If every function is marked noexcept, does it make a difference? Either way, the point of C++ exceptions was to make the fast path even faster by moving error handling out of it. Since they had no idea what was wrong, the code evidently was running in the fast path since it was not terminating by throwing exceptions, yet it ran slower merely because of the C++ exception support.
In any case, my point is that C++ features often carry overhead that simply does not exist in C. Being able to get C++ code to run as fast as C code (possibly by not using any C++ features) does not change that.
Yes, but you can not achieve faster code in C++ than you can also achieve in C and the use of templates or dynamic dispatch certainly can come with a cost. I would also argue than you can write similar abstractions also in C with very similar trade-offs. The difference is mostly that C has less syntactic sugar but everything is more obvious.
I'd love to see any examples you have of compile time metaprogramming libraries like Eigen or CTRE written instead in C. You can do a little of that with _Generic, but I'd generally prefer the nightmare that is templates to most of the hardcore macro magic I've encountered (e.g. Boost.PP), let alone constexpr.
I think this is asking the wrong question. In many case it would be smarter to implement these algorithms using high-level abstractions and then let the optimizer specialize it again. This works very well also in C:https://godbolt.org/z/bohvffd7r I use it a lot, but I am not aware about a public project similar to Eigen. I definitely convinced this could be done and would be very nice. One downside is that one might want to have more precise control. But even then there are solutions which IMHO are better than template metaprogramming.

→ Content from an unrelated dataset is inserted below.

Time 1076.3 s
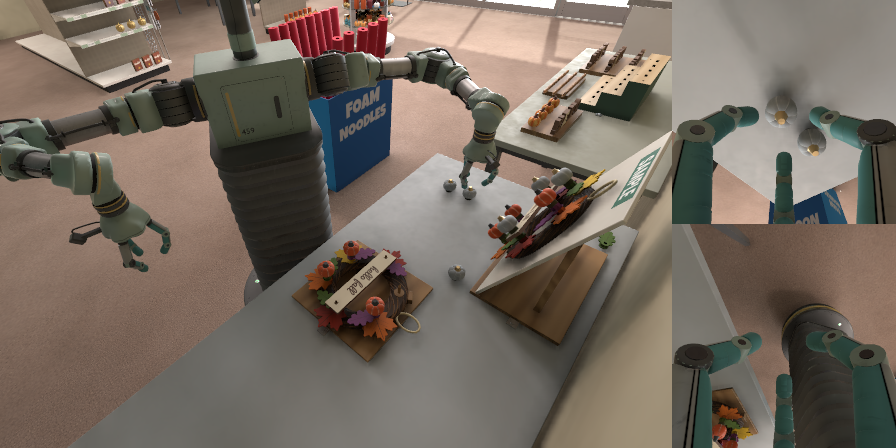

That's what Eigen does. You write the high level statement and it does template magic to convert that into an optimized series of BLAS calls, even omitting or combining calls (something impossible to do with just _Generic). CTRE does something similar. The parsing all happens at compile time, so code is only paying the cost of matching (which benefits from all the standard compiler optimizations). There's a platonically ideal compiler somewhere out there that could do both of these jobs too, but compilers are difficult enough and need to run fast enough that implementing every possible optimization in every domain isn't going to happen.
I know what Eigen does. The point I tried to make is that you can let the optimizer specialize the code instead of a template engine and this is much cleaner. If you want to do arbitrary transformations, you can just run a program at compile-time. This is still much nicer than have template code and even more powerful.
Yet all your descriptions have nothing to do with ISO C, nor ISO C++, rather quality of implementation in the GCC compiler toolchain.
The other guy’s remarks were based on the behavior of ancient compilers. I was describing current ones. In any case, my remarks mostly apply to LLVM too. GCC and LLVM are the only compilers that matter these days.
Intel replaced ICC with a LLVM fork and Microsoft’s compiler is used by only a subset of Windows’ developers. There are few other compilers in widespread use for C and C++. I believe ARM has a compiler, but Linaro has made it such that practically nobody uses it. Pathscale threw in the towel several years ago too. There is the Compcert C compiler, but it is used in only niche applications. I could probably name a few others if I tried, but they are progressively more niche as I continue.